Wednesday, December 29, 2010

The Ten Commandments

The Ten Commandments, or Decalogue, are a list of religious and moral imperatives that according to religious tradition as recorded in the Bible, were written by God and given to Moses on Mount Sinai in the form of two stone tablets. They feature prominently in Judaism and Christianity.

The phrase "Ten Commandments" generally refers to the very similar passages in Exodus 20:2­17 and Deuteronomy 5:6­21. Some distinguish between this "Ethical Decalogue" and a series of ten commandments in Exodus 34 that are labelled the "Ritual Decalogue". This article mainly deals with the former.

The Ten Commandments were the specific terms, or 'words of the covenant' that were written on the Tables of Stone at My Sinai: "He wrote upon the tables the words of the covenant, the ten commandments."

Origins
Some historians believe that the Ten Commandments originated from ancient Egyptian religion, and postulate that the Biblical Jews borrowed the concept after their Exodus from Egypt. Chapter 125 of the Book of the Dead (the Papyrus of Ani) includes a list of things to which a man must swear in order to enter the afterlife. These sworn statements bear a remarkable resemblance to the Ten Commandments in their nature and their phrasing. These statements include "not have I defiled the wife of man," "not have I committed murder," "not have I committed theft," "not have I lied," "not have I cursed god," "not have I borne false witness," and "not have I abandoned my parents." The Book of the Dead has additional requirements, and, of course, doesn't require worship of YHWH.

Written in Stone
According to the Bible, God inscribed the Ten Commandments into stone: "God said to Moses, 'Come up to Me, to the mountain, and remain there. I will give you the stone tablets, the Torah and the commandment that I have written for [the people's] instruction.'" (Exodus 24:12) also referred to as "tables of testimony" (Exodus 24:12, 31:18, 32:16) or "tables of the covenant" (Deuteronomy 9verses 9, 11, 15), which he gave to Moses.

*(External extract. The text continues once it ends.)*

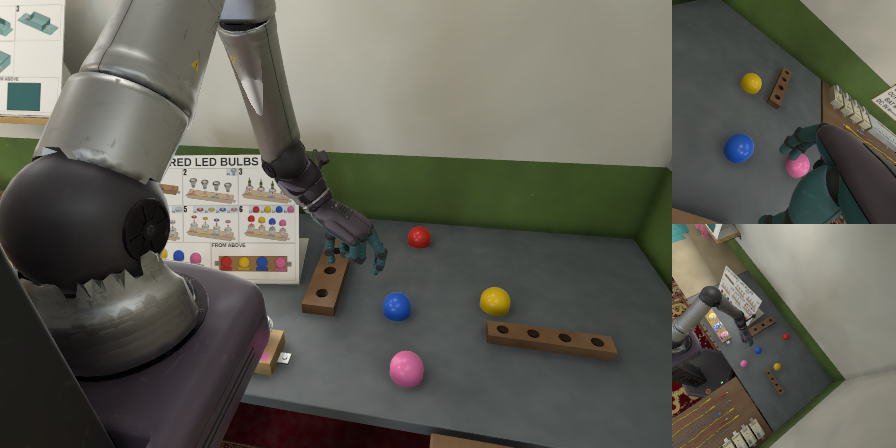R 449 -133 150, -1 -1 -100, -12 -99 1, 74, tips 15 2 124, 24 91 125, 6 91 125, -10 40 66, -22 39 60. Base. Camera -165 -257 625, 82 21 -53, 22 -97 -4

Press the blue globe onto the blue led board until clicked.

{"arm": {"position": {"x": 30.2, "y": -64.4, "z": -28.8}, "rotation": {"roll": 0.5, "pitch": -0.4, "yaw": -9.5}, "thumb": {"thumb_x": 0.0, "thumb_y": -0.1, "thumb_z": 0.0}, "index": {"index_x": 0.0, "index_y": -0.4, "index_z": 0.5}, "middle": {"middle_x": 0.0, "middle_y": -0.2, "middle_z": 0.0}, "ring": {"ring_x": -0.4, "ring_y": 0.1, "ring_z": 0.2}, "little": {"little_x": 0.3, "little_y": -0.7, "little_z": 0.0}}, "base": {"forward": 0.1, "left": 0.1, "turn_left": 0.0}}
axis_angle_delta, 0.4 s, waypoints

Traditional Jewish sources (Mekhilta de Rabbi Ishmael, de-ba-Hodesh 5) discuss the placement of the ten commandments on two tablets. According to Rabbi Hanina ben Gamaliel, five commandments were engraved on the first tablet and five on the other, whereas the Sages contended that ten were written on each.

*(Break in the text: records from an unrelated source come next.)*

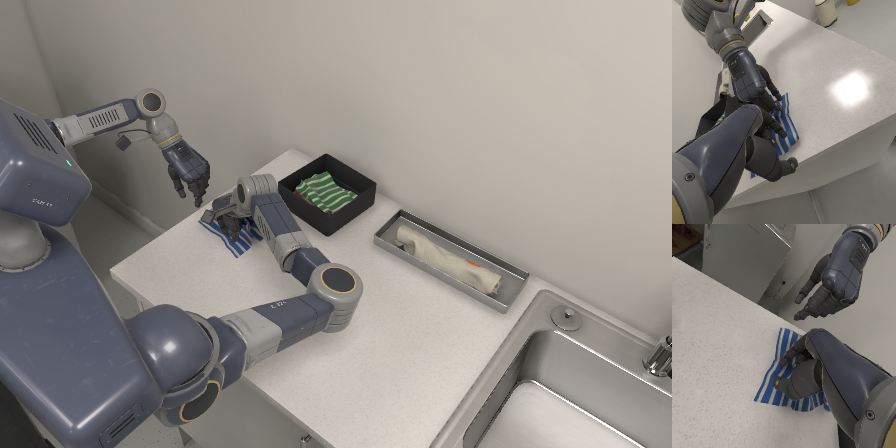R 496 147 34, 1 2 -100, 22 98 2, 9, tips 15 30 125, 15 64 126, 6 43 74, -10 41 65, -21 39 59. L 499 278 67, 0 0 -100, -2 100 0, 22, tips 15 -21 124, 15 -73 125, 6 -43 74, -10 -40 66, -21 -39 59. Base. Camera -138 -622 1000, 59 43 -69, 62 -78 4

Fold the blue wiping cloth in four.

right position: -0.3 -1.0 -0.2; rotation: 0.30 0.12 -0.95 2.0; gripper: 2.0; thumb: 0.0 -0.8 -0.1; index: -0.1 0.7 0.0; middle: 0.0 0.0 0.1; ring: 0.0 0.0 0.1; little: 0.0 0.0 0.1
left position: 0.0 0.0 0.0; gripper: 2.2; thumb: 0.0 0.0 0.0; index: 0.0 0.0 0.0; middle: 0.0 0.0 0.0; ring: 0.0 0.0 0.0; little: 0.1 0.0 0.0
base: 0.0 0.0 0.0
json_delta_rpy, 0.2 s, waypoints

While most Jewish and Christian depictions follow the first understanding, modern scholarship favors the latter, comparing it to treaty rite in the Ancient Near East, in the sense of tablets of covenant.

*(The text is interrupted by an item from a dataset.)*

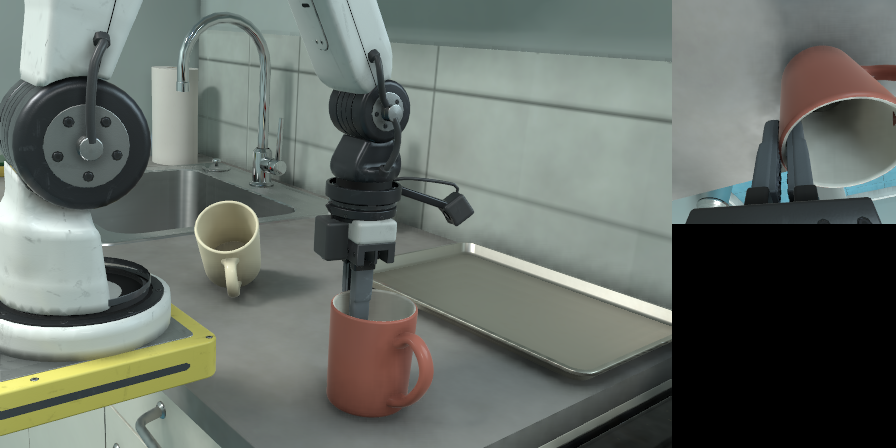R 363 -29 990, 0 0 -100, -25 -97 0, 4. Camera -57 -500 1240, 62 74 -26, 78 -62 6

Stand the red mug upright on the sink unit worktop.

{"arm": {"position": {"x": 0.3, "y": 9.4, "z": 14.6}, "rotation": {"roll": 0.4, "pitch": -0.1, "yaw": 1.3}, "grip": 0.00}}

Diplomatic treaties, such as that between Egyptian Pharaoh Ramses II and the Hittite King Hattusilis III, circa 1270 B.C.E, were duplicated on stone with a copy for each party, and the subordinate party would place their copy of the pact in the main temple to his god, in oath to the king (cf. Ezekiel 17:11-19). In a pact between a nation and its God, then, the Israelites placed both copies in their temple.

Exodus 32:15 records that the tablets "were written on both their sides."

The Talmud (tractate Shabbat 104a) explains that there were miracles involved with the carving on the tablets. One was that the carving went the full thickness of the tablets.

The letter samec in the Hebrew alphabet looks similar to the letter "O" in the English alphabet. The stone in the center part of the letter should have fallen out, as it was not connected to the rest of the tablet, but it did not; it miraculously remained in place. Secondly, the writing was miraculously legible from both the front and the back, even though logic would dictate that something carved through and through would show the writing in mirror image on the back.

Texts of the Ten Commandments
1. I am the Lord thy God, which have brought thee out of the land of Egypt, out of the house of bondage. Thou shalt have no other gods before me.

2. Thou shalt not take the name of the Lord thy God in vain.

3. Thou shalt not make unto thee any graven image, or any likeness of anything that is in heaven above, or that is in the earth beneath, or that is in the water under the earth. Thou shalt not bow down thyself to them, nor serve them.

4. Remember the sabbath day, to keep it holy.

5. Honor thy father and thy mother: that thy days may be long.

6. Thou shalt not kill.

7. Thou shalt not commit adultery.

8. Thou shalt not steal.

9. Thou shalt not bear false witness against thy neighbor.

10. Thou shalt not covet thy neighbor's house, thou shalt not covet thy neighbor's wife, nor his manservant, nor his maidservant, nor his ox, nor his ass, nor anything that is thy neighbor's.



1 comment:

  1. Minor correction -- the picture is backwards! (I realize there aren't many able to make out the letters, since the film, more correctly, decided to use Paleo-Hebrew script, but for those who are, the writing is absolute nonsense!)